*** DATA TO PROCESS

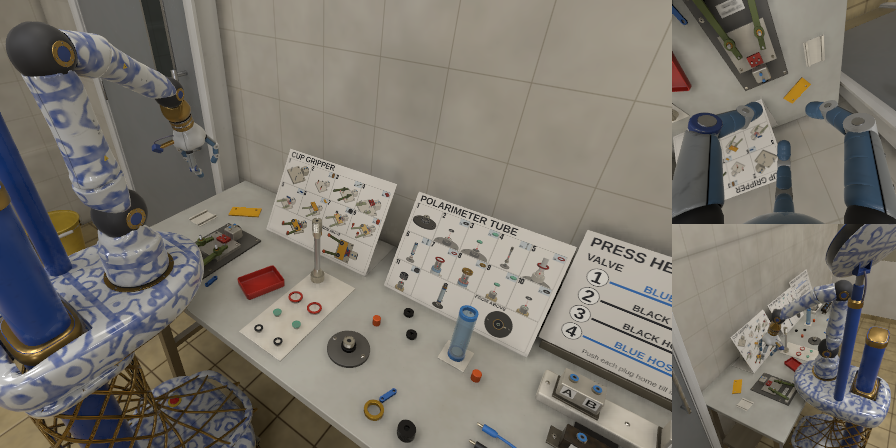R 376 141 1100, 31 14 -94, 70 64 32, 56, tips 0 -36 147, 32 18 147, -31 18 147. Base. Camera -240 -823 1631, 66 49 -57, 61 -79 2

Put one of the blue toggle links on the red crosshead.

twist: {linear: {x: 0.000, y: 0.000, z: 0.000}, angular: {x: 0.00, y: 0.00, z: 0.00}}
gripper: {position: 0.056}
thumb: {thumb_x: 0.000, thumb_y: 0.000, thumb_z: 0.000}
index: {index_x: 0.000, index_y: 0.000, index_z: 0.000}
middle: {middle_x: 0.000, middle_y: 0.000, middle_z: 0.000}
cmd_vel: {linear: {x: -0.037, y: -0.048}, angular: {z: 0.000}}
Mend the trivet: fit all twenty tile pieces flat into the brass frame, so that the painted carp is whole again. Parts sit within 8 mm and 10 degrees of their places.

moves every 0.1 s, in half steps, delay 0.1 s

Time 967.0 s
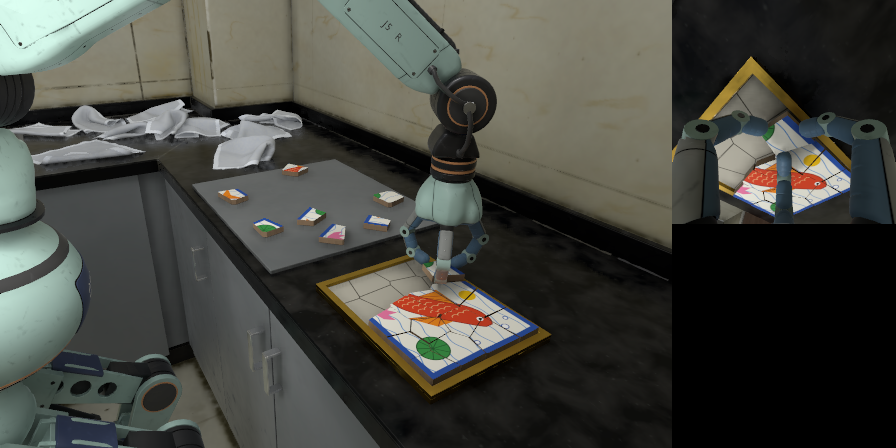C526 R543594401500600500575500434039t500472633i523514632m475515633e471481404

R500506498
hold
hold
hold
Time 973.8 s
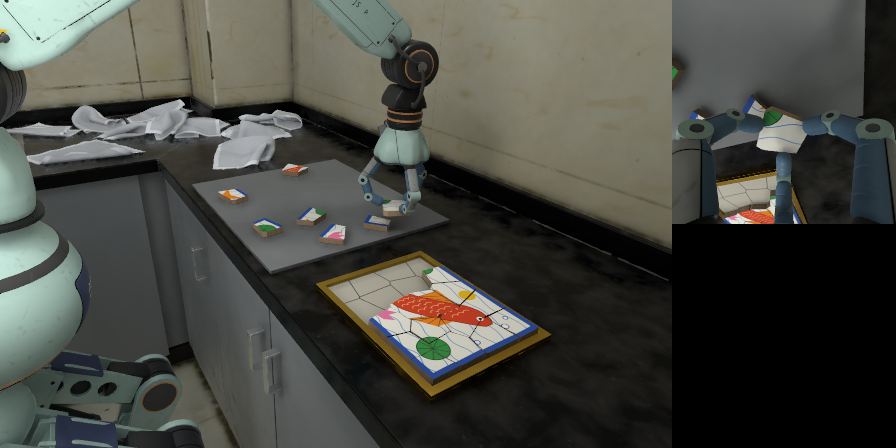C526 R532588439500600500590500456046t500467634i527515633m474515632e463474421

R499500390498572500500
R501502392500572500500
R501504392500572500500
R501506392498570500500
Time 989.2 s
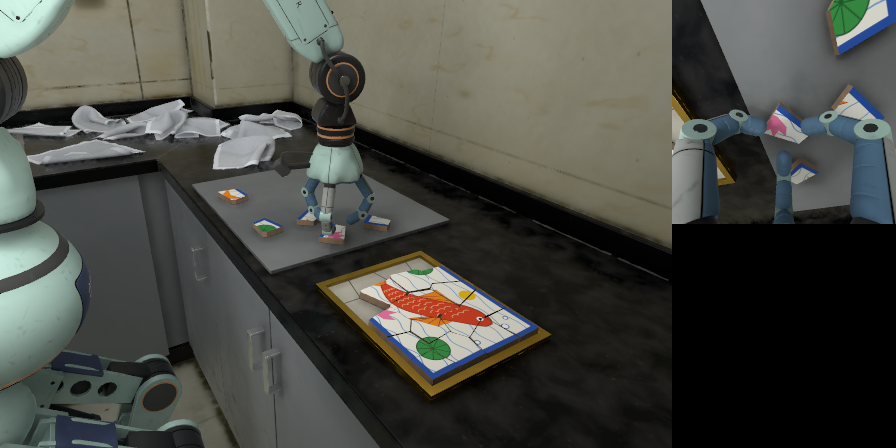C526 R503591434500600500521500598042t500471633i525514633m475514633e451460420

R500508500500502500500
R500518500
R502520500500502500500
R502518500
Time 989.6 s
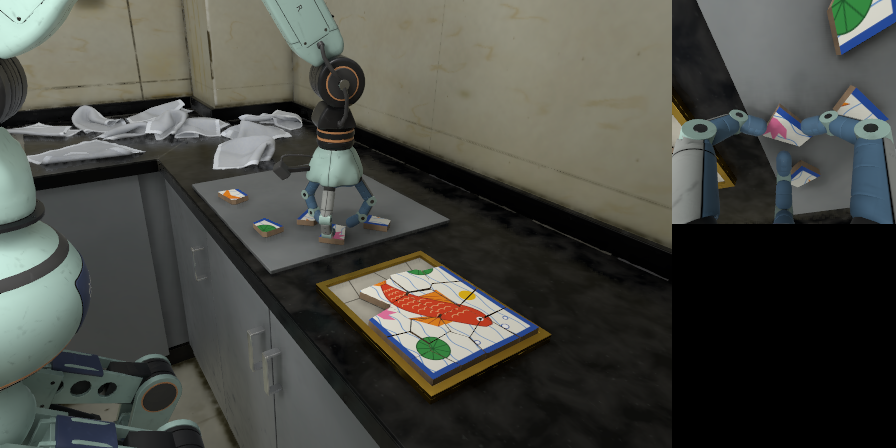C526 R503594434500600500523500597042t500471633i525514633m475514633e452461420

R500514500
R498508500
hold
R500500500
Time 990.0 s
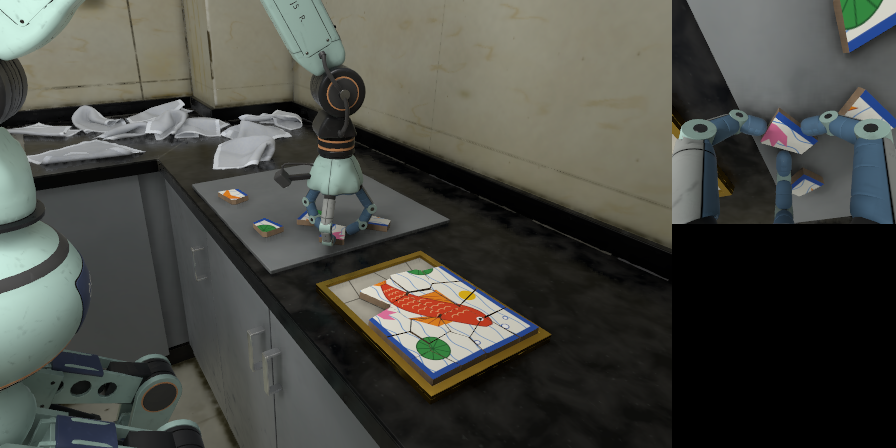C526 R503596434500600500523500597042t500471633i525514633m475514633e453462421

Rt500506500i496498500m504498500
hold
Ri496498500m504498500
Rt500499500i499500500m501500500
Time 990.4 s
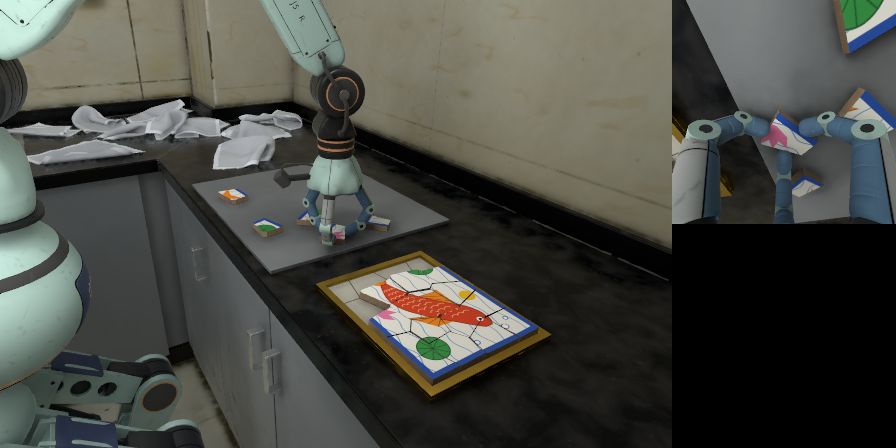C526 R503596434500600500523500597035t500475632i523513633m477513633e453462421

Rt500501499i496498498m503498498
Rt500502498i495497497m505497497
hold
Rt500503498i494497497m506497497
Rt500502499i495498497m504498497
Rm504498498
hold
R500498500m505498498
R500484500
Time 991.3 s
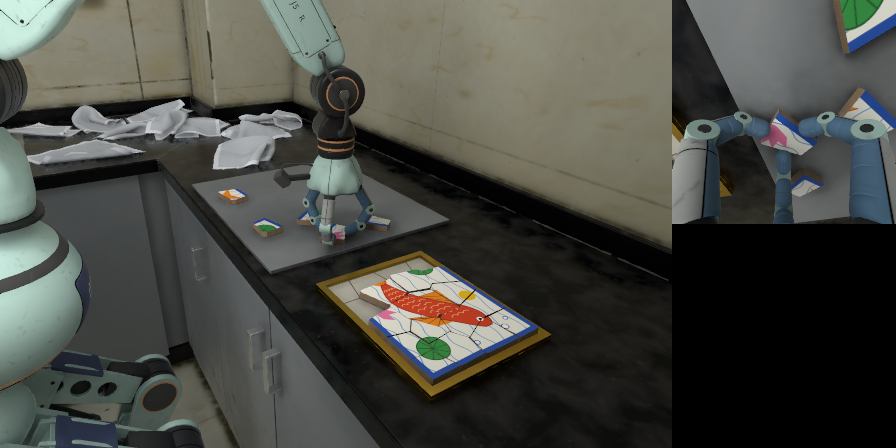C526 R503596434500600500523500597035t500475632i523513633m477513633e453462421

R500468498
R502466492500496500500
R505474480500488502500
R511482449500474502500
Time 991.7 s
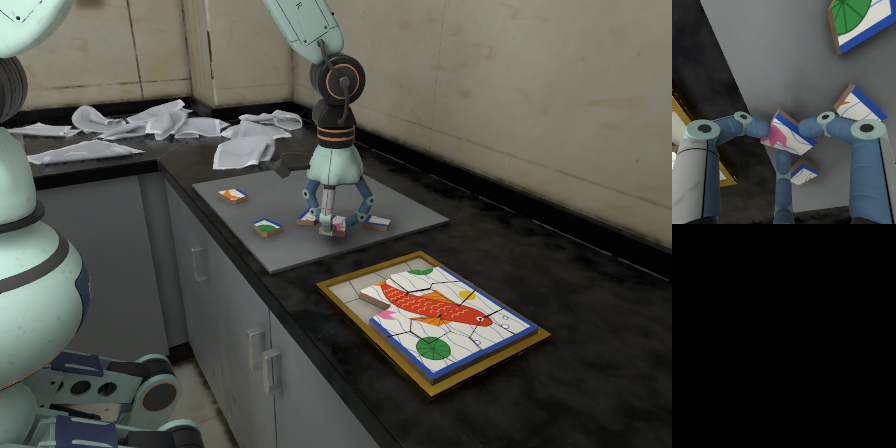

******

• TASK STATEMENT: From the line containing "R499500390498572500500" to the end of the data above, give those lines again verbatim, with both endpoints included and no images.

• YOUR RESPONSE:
R499500390498572500500
R501502392500572500500
R501504392500572500500
R501506392498570500500
Time 989.2 s
C526 R503591434500600500521500598042t500471633i525514633m475514633e451460420

R500508500500502500500
R500518500
R502520500500502500500
R502518500
Time 989.6 s
C526 R503594434500600500523500597042t500471633i525514633m475514633e452461420

R500514500
R498508500
hold
R500500500
Time 990.0 s
C526 R503596434500600500523500597042t500471633i525514633m475514633e453462421

Rt500506500i496498500m504498500
hold
Ri496498500m504498500
Rt500499500i499500500m501500500
Time 990.4 s
C526 R503596434500600500523500597035t500475632i523513633m477513633e453462421

Rt500501499i496498498m503498498
Rt500502498i495497497m505497497
hold
Rt500503498i494497497m506497497
Rt500502499i495498497m504498497
Rm504498498
hold
R500498500m505498498
R500484500
Time 991.3 s
C526 R503596434500600500523500597035t500475632i523513633m477513633e453462421

R500468498
R502466492500496500500
R505474480500488502500
R511482449500474502500
Time 991.7 s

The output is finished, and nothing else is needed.